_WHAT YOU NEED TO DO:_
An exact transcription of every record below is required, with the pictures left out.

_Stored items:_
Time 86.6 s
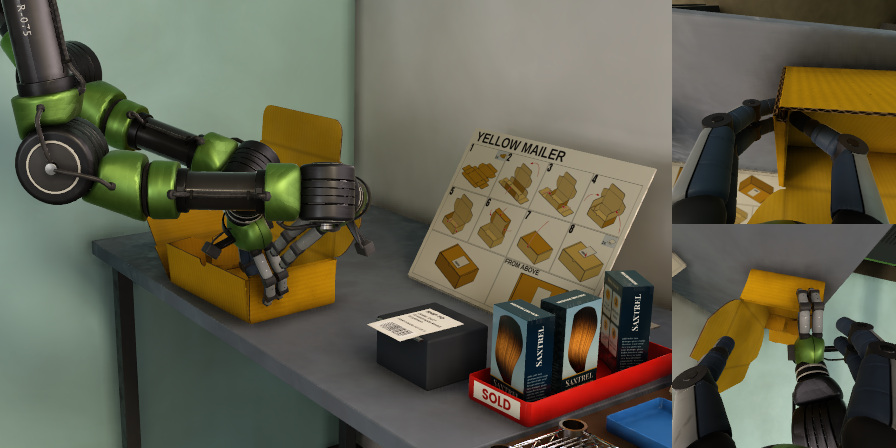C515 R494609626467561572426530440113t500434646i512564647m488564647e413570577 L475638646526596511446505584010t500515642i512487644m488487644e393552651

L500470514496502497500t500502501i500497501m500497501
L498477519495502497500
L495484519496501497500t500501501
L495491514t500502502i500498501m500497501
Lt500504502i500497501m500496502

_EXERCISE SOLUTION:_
Time 86.6 s
C515 R494609626467561572426530440113t500434646i512564647m488564647e413570577 L475638646526596511446505584010t500515642i512487644m488487644e393552651

L500470514496502497500t500502501i500497501m500497501
L498477519495502497500
L495484519496501497500t500501501
L495491514t500502502i500498501m500497501
Lt500504502i500497501m500496502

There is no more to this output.